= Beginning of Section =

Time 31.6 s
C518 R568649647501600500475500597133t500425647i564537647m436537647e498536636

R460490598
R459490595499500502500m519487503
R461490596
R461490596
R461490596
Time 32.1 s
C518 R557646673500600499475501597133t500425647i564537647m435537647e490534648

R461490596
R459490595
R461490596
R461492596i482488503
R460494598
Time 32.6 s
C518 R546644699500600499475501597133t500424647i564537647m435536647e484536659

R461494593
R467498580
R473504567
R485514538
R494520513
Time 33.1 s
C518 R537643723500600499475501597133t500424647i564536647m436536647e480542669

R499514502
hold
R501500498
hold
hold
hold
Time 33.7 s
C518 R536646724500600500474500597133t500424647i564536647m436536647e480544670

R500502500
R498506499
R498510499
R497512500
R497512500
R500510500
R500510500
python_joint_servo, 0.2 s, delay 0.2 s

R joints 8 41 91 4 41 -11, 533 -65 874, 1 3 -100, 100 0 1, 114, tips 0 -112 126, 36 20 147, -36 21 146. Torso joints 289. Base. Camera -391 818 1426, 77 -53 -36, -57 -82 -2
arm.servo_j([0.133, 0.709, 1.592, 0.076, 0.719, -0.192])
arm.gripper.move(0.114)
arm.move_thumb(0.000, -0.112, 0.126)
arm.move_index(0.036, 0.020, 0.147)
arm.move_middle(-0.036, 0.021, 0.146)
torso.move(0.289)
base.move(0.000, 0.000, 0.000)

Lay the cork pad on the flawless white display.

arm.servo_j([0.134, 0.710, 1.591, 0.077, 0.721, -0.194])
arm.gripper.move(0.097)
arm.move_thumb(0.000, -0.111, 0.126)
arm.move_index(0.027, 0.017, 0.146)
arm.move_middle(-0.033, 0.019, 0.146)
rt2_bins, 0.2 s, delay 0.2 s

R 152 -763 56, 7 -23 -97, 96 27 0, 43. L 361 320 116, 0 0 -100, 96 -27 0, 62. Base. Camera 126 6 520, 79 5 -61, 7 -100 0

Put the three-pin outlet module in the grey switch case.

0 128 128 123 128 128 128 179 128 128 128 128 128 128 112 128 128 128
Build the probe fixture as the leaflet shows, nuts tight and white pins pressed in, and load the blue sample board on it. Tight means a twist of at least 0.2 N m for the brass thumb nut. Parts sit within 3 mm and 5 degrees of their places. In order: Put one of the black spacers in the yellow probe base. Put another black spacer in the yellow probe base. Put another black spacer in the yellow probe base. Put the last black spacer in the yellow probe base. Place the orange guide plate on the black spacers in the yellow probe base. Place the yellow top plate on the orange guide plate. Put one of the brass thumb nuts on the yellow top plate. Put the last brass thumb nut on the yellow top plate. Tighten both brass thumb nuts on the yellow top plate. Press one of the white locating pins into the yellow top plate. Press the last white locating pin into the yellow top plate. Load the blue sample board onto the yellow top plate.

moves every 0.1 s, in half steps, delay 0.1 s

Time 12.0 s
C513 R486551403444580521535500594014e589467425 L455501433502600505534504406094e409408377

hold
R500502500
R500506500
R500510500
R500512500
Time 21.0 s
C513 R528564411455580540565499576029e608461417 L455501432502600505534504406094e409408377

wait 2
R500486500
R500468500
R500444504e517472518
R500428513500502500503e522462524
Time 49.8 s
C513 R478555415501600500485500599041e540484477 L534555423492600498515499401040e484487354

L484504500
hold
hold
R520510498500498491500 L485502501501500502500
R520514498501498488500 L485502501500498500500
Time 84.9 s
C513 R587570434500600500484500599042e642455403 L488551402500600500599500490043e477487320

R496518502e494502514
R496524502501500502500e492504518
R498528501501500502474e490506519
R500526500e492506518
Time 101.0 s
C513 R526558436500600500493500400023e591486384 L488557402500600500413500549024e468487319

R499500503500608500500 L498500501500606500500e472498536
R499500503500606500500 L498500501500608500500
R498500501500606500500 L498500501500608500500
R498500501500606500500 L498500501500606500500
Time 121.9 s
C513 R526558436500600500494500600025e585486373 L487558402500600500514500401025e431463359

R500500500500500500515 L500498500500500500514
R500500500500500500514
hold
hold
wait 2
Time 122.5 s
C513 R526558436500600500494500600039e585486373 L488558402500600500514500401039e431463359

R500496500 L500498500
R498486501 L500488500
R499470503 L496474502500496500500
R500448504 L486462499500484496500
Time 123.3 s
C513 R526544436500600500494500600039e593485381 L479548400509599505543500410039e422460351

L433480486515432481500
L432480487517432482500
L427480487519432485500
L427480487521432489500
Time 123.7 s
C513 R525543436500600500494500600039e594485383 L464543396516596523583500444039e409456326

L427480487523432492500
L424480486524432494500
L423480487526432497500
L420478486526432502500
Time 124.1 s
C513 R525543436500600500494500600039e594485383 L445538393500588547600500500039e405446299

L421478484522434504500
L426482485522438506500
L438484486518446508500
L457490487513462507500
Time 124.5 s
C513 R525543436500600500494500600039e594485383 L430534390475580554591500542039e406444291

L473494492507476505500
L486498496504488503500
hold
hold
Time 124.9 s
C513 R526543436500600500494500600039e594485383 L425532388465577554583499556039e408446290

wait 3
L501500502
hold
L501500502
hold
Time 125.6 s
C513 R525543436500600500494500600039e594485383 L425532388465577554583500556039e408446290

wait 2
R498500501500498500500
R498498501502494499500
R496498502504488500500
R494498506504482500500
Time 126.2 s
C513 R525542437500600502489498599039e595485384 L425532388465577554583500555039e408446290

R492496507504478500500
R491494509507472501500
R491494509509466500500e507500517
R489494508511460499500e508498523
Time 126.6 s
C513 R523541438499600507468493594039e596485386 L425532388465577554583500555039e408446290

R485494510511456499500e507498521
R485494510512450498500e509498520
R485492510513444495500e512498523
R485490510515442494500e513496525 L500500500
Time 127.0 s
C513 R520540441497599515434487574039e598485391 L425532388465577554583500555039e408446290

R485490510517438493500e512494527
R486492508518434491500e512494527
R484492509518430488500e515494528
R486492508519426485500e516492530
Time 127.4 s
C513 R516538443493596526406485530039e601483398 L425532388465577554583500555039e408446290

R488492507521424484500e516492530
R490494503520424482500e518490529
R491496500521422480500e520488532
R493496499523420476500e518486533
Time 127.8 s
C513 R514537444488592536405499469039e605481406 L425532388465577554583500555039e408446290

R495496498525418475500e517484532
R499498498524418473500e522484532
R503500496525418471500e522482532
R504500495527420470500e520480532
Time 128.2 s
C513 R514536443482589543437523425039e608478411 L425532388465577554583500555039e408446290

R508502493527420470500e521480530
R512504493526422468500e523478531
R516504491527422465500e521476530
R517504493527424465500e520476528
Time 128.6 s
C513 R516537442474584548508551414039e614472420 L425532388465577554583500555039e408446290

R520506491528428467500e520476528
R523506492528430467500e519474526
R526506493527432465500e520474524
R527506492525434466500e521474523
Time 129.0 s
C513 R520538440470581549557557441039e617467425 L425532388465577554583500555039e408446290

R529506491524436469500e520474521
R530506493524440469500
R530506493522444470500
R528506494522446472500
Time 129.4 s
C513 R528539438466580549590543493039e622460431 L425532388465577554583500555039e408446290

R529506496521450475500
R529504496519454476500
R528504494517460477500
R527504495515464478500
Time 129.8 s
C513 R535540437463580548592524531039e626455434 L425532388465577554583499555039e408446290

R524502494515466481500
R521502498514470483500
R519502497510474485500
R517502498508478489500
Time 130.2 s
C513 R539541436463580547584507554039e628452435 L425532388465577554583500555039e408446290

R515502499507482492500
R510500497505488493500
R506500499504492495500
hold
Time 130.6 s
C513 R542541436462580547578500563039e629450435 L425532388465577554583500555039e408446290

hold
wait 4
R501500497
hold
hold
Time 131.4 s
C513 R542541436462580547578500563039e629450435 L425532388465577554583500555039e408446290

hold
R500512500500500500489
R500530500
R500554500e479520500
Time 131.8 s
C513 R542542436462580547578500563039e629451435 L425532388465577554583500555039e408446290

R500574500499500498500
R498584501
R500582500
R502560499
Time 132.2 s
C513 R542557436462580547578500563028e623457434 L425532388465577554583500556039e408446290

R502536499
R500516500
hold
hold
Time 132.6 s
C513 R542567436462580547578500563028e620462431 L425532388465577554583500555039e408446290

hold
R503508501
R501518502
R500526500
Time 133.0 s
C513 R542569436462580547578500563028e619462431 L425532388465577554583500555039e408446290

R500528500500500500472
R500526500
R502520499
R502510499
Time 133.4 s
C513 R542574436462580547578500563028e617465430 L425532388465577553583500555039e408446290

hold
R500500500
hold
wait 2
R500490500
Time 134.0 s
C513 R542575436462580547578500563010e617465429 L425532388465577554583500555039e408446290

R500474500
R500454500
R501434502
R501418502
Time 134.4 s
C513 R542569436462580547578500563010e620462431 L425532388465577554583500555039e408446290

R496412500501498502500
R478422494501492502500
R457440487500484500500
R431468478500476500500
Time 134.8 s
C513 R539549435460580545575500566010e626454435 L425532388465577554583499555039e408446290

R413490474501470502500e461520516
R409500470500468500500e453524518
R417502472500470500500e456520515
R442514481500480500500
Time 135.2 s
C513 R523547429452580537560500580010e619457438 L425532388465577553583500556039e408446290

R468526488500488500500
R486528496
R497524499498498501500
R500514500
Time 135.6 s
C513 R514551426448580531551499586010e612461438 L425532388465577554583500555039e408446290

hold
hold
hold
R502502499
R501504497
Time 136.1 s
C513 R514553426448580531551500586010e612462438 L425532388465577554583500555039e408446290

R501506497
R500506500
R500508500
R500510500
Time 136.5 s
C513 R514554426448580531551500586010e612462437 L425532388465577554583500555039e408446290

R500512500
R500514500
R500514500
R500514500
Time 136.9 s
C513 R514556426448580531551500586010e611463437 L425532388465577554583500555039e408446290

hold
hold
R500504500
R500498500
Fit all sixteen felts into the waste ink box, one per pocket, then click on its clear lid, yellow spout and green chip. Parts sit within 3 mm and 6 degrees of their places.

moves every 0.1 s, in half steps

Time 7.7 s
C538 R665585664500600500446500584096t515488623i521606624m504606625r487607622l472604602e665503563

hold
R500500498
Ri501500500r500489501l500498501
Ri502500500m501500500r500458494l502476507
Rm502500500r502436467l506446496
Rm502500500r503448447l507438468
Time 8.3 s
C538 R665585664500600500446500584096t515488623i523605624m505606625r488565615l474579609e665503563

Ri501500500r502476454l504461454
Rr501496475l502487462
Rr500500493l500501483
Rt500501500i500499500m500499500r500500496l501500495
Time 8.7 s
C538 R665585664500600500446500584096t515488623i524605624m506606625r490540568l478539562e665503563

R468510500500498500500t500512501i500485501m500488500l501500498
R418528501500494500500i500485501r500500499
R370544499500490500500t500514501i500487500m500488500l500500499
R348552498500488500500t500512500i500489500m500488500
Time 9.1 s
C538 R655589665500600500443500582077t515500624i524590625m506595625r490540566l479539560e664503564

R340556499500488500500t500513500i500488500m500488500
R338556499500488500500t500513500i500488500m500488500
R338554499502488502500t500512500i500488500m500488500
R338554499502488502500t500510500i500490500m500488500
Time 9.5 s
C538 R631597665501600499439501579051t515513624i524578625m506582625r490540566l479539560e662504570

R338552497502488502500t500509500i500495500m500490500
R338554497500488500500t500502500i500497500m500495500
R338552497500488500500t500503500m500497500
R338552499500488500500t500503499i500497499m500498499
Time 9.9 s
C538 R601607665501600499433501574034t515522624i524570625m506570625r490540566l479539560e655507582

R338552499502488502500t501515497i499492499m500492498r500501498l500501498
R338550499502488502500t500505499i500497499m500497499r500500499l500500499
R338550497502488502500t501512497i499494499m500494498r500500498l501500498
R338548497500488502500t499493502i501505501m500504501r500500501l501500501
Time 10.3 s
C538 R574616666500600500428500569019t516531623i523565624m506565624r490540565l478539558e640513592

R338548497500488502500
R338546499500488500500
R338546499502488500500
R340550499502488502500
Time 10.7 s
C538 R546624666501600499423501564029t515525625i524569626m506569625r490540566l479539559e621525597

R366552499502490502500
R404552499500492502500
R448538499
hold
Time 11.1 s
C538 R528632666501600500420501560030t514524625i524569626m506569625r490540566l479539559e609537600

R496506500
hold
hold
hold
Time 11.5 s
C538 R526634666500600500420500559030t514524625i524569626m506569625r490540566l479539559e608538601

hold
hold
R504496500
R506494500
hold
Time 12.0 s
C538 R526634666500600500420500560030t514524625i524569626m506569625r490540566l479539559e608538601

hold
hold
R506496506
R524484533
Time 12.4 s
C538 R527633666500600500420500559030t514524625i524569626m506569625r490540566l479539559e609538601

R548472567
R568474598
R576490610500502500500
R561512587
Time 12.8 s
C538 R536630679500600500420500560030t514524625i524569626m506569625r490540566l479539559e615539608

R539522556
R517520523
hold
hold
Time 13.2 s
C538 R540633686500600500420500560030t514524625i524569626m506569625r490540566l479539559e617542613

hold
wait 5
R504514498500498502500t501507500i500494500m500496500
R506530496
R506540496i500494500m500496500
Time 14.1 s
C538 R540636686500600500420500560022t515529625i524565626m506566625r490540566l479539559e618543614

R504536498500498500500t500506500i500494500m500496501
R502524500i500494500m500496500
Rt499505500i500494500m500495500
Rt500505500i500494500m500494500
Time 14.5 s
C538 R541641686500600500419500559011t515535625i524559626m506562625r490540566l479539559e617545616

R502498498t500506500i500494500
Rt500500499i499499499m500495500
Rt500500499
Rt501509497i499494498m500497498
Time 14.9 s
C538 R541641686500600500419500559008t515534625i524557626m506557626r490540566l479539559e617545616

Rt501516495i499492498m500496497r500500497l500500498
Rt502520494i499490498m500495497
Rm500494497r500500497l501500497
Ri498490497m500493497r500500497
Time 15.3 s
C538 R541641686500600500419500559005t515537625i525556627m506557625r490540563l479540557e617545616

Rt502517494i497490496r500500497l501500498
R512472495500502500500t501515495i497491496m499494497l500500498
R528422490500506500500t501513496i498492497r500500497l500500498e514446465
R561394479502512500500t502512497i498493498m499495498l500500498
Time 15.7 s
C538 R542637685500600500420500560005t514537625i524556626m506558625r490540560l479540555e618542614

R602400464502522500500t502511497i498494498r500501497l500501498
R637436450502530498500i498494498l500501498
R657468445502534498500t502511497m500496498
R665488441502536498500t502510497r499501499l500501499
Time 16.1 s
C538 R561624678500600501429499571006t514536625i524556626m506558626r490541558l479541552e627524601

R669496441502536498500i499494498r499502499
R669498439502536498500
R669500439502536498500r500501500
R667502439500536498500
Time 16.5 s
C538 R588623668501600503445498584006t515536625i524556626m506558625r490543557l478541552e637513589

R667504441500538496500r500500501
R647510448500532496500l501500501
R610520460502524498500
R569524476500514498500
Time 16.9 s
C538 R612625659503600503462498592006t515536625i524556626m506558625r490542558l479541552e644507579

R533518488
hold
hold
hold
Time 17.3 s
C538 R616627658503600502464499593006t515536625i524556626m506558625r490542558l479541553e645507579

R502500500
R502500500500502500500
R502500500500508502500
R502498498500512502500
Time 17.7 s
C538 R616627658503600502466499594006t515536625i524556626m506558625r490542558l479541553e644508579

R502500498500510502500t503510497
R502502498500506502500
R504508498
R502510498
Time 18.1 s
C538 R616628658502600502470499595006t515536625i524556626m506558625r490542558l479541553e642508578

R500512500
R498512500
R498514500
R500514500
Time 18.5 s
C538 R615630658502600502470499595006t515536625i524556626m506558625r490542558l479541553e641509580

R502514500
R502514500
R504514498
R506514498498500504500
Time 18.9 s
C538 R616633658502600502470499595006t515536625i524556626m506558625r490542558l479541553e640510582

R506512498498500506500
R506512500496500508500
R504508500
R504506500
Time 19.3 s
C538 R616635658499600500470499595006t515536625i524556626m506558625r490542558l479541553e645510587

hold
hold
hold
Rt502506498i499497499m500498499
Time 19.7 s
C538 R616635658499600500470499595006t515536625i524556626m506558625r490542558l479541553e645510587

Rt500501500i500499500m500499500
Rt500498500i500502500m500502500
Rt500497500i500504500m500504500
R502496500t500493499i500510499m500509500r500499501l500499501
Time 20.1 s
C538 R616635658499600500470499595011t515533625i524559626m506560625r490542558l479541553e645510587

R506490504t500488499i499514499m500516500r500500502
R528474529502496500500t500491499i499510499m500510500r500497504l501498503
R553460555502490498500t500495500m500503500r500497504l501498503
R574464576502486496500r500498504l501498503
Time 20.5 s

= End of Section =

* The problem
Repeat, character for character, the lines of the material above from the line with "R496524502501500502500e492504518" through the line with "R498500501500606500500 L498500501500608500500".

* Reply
R496524502501500502500e492504518
R498528501501500502474e490506519
R500526500e492506518
Time 101.0 s
C513 R526558436500600500493500400023e591486384 L488557402500600500413500549024e468487319

R499500503500608500500 L498500501500606500500e472498536
R499500503500606500500 L498500501500608500500
R498500501500606500500 L498500501500608500500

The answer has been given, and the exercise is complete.